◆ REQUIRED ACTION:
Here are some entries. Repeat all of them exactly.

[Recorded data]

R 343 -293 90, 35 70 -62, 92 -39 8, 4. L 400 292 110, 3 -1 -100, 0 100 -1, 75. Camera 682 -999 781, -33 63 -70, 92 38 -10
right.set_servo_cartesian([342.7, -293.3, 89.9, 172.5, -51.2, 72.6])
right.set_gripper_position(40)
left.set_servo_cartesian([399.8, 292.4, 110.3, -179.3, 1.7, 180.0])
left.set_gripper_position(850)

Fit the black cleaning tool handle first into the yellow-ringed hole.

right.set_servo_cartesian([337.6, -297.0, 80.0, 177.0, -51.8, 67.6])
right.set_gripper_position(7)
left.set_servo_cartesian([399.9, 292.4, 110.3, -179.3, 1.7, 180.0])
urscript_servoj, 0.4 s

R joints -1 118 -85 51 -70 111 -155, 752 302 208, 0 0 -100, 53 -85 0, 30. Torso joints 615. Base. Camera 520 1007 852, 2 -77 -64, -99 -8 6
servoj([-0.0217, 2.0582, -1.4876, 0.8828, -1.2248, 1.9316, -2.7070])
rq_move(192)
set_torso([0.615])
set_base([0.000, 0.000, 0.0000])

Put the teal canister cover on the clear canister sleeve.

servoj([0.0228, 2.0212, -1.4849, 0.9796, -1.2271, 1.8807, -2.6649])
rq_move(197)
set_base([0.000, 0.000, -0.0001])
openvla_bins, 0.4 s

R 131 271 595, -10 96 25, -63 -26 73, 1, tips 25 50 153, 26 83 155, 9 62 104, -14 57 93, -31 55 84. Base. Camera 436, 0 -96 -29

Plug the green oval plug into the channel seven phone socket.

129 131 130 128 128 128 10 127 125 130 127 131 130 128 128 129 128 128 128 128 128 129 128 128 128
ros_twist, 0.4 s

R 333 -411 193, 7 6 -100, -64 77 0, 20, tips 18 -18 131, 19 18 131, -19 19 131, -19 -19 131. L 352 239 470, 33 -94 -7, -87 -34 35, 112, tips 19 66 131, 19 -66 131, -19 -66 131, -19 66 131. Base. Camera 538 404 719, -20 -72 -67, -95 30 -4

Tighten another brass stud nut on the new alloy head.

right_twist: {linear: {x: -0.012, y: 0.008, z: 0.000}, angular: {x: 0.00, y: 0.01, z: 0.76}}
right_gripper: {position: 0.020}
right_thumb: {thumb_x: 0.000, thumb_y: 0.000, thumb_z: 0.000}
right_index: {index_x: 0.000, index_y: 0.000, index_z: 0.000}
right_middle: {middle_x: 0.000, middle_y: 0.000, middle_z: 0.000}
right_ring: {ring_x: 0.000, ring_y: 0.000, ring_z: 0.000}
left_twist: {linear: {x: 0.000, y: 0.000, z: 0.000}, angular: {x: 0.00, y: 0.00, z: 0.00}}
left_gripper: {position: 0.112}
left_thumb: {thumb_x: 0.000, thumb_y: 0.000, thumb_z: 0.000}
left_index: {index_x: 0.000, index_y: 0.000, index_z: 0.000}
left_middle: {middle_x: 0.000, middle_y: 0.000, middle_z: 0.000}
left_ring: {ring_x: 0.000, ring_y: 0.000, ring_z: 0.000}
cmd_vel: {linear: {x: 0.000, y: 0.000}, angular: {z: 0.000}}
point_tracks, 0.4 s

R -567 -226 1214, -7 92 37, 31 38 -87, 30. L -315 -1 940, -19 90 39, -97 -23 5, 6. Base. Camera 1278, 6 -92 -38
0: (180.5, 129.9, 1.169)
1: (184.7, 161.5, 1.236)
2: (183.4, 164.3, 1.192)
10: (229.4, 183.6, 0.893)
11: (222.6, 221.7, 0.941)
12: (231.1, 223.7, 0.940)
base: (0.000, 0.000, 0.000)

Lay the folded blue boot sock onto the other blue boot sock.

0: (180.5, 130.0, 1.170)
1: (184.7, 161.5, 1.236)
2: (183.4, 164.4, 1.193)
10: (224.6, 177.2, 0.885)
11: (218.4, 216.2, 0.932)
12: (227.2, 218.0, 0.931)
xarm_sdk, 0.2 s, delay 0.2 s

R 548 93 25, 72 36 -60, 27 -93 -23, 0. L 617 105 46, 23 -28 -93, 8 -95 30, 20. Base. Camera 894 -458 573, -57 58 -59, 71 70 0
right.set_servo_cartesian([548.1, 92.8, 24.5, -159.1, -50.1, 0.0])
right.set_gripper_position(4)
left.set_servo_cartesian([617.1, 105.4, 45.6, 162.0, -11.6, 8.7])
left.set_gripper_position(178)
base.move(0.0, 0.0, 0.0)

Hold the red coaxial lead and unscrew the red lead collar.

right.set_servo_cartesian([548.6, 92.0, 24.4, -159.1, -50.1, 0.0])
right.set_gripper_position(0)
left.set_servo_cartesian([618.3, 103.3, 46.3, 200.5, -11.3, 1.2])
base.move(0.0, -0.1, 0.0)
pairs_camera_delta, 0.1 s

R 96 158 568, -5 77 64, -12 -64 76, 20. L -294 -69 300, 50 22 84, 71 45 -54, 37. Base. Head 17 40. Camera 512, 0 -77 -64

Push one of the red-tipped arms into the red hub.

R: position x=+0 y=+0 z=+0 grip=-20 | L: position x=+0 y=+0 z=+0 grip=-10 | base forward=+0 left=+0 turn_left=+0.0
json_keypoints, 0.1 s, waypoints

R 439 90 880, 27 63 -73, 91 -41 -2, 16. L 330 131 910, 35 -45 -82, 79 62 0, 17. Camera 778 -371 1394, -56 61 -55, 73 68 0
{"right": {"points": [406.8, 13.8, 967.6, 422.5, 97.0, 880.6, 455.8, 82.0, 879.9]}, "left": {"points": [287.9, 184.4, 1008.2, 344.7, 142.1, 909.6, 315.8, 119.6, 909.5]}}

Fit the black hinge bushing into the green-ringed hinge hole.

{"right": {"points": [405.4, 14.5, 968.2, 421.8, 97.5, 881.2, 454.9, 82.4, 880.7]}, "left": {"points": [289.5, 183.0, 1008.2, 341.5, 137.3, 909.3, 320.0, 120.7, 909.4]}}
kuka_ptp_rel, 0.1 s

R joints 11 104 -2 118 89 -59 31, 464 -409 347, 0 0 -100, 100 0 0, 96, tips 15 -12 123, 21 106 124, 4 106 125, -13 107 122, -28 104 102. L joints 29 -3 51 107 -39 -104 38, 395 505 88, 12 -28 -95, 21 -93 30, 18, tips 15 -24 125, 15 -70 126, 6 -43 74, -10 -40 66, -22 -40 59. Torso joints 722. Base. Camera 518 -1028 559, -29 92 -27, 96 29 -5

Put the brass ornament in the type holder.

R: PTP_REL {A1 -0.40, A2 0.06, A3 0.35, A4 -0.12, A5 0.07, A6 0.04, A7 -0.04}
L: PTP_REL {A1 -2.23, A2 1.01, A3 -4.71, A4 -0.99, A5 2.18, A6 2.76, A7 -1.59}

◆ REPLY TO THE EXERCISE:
R 343 -293 90, 35 70 -62, 92 -39 8, 4. L 400 292 110, 3 -1 -100, 0 100 -1, 75. Camera 682 -999 781, -33 63 -70, 92 38 -10
right.set_servo_cartesian([342.7, -293.3, 89.9, 172.5, -51.2, 72.6])
right.set_gripper_position(40)
left.set_servo_cartesian([399.8, 292.4, 110.3, -179.3, 1.7, 180.0])
left.set_gripper_position(850)

Fit the black cleaning tool handle first into the yellow-ringed hole.

right.set_servo_cartesian([337.6, -297.0, 80.0, 177.0, -51.8, 67.6])
right.set_gripper_position(7)
left.set_servo_cartesian([399.9, 292.4, 110.3, -179.3, 1.7, 180.0])
urscript_servoj, 0.4 s

R joints -1 118 -85 51 -70 111 -155, 752 302 208, 0 0 -100, 53 -85 0, 30. Torso joints 615. Base. Camera 520 1007 852, 2 -77 -64, -99 -8 6
servoj([-0.0217, 2.0582, -1.4876, 0.8828, -1.2248, 1.9316, -2.7070])
rq_move(192)
set_torso([0.615])
set_base([0.000, 0.000, 0.0000])

Put the teal canister cover on the clear canister sleeve.

servoj([0.0228, 2.0212, -1.4849, 0.9796, -1.2271, 1.8807, -2.6649])
rq_move(197)
set_base([0.000, 0.000, -0.0001])
openvla_bins, 0.4 s

R 131 271 595, -10 96 25, -63 -26 73, 1, tips 25 50 153, 26 83 155, 9 62 104, -14 57 93, -31 55 84. Base. Camera 436, 0 -96 -29

Plug the green oval plug into the channel seven phone socket.

129 131 130 128 128 128 10 127 125 130 127 131 130 128 128 129 128 128 128 128 128 129 128 128 128
ros_twist, 0.4 s

R 333 -411 193, 7 6 -100, -64 77 0, 20, tips 18 -18 131, 19 18 131, -19 19 131, -19 -19 131. L 352 239 470, 33 -94 -7, -87 -34 35, 112, tips 19 66 131, 19 -66 131, -19 -66 131, -19 66 131. Base. Camera 538 404 719, -20 -72 -67, -95 30 -4

Tighten another brass stud nut on the new alloy head.

right_twist: {linear: {x: -0.012, y: 0.008, z: 0.000}, angular: {x: 0.00, y: 0.01, z: 0.76}}
right_gripper: {position: 0.020}
right_thumb: {thumb_x: 0.000, thumb_y: 0.000, thumb_z: 0.000}
right_index: {index_x: 0.000, index_y: 0.000, index_z: 0.000}
right_middle: {middle_x: 0.000, middle_y: 0.000, middle_z: 0.000}
right_ring: {ring_x: 0.000, ring_y: 0.000, ring_z: 0.000}
left_twist: {linear: {x: 0.000, y: 0.000, z: 0.000}, angular: {x: 0.00, y: 0.00, z: 0.00}}
left_gripper: {position: 0.112}
left_thumb: {thumb_x: 0.000, thumb_y: 0.000, thumb_z: 0.000}
left_index: {index_x: 0.000, index_y: 0.000, index_z: 0.000}
left_middle: {middle_x: 0.000, middle_y: 0.000, middle_z: 0.000}
left_ring: {ring_x: 0.000, ring_y: 0.000, ring_z: 0.000}
cmd_vel: {linear: {x: 0.000, y: 0.000}, angular: {z: 0.000}}
point_tracks, 0.4 s

R -567 -226 1214, -7 92 37, 31 38 -87, 30. L -315 -1 940, -19 90 39, -97 -23 5, 6. Base. Camera 1278, 6 -92 -38
0: (180.5, 129.9, 1.169)
1: (184.7, 161.5, 1.236)
2: (183.4, 164.3, 1.192)
10: (229.4, 183.6, 0.893)
11: (222.6, 221.7, 0.941)
12: (231.1, 223.7, 0.940)
base: (0.000, 0.000, 0.000)

Lay the folded blue boot sock onto the other blue boot sock.

0: (180.5, 130.0, 1.170)
1: (184.7, 161.5, 1.236)
2: (183.4, 164.4, 1.193)
10: (224.6, 177.2, 0.885)
11: (218.4, 216.2, 0.932)
12: (227.2, 218.0, 0.931)
xarm_sdk, 0.2 s, delay 0.2 s

R 548 93 25, 72 36 -60, 27 -93 -23, 0. L 617 105 46, 23 -28 -93, 8 -95 30, 20. Base. Camera 894 -458 573, -57 58 -59, 71 70 0
right.set_servo_cartesian([548.1, 92.8, 24.5, -159.1, -50.1, 0.0])
right.set_gripper_position(4)
left.set_servo_cartesian([617.1, 105.4, 45.6, 162.0, -11.6, 8.7])
left.set_gripper_position(178)
base.move(0.0, 0.0, 0.0)

Hold the red coaxial lead and unscrew the red lead collar.

right.set_servo_cartesian([548.6, 92.0, 24.4, -159.1, -50.1, 0.0])
right.set_gripper_position(0)
left.set_servo_cartesian([618.3, 103.3, 46.3, 200.5, -11.3, 1.2])
base.move(0.0, -0.1, 0.0)
pairs_camera_delta, 0.1 s

R 96 158 568, -5 77 64, -12 -64 76, 20. L -294 -69 300, 50 22 84, 71 45 -54, 37. Base. Head 17 40. Camera 512, 0 -77 -64

Push one of the red-tipped arms into the red hub.

R: position x=+0 y=+0 z=+0 grip=-20 | L: position x=+0 y=+0 z=+0 grip=-10 | base forward=+0 left=+0 turn_left=+0.0
json_keypoints, 0.1 s, waypoints

R 439 90 880, 27 63 -73, 91 -41 -2, 16. L 330 131 910, 35 -45 -82, 79 62 0, 17. Camera 778 -371 1394, -56 61 -55, 73 68 0
{"right": {"points": [406.8, 13.8, 967.6, 422.5, 97.0, 880.6, 455.8, 82.0, 879.9]}, "left": {"points": [287.9, 184.4, 1008.2, 344.7, 142.1, 909.6, 315.8, 119.6, 909.5]}}

Fit the black hinge bushing into the green-ringed hinge hole.

{"right": {"points": [405.4, 14.5, 968.2, 421.8, 97.5, 881.2, 454.9, 82.4, 880.7]}, "left": {"points": [289.5, 183.0, 1008.2, 341.5, 137.3, 909.3, 320.0, 120.7, 909.4]}}
kuka_ptp_rel, 0.1 s

R joints 11 104 -2 118 89 -59 31, 464 -409 347, 0 0 -100, 100 0 0, 96, tips 15 -12 123, 21 106 124, 4 106 125, -13 107 122, -28 104 102. L joints 29 -3 51 107 -39 -104 38, 395 505 88, 12 -28 -95, 21 -93 30, 18, tips 15 -24 125, 15 -70 126, 6 -43 74, -10 -40 66, -22 -40 59. Torso joints 722. Base. Camera 518 -1028 559, -29 92 -27, 96 29 -5

Put the brass ornament in the type holder.

R: PTP_REL {A1 -0.40, A2 0.06, A3 0.35, A4 -0.12, A5 0.07, A6 0.04, A7 -0.04}
L: PTP_REL {A1 -2.23, A2 1.01, A3 -4.71, A4 -0.99, A5 2.18, A6 2.76, A7 -1.59}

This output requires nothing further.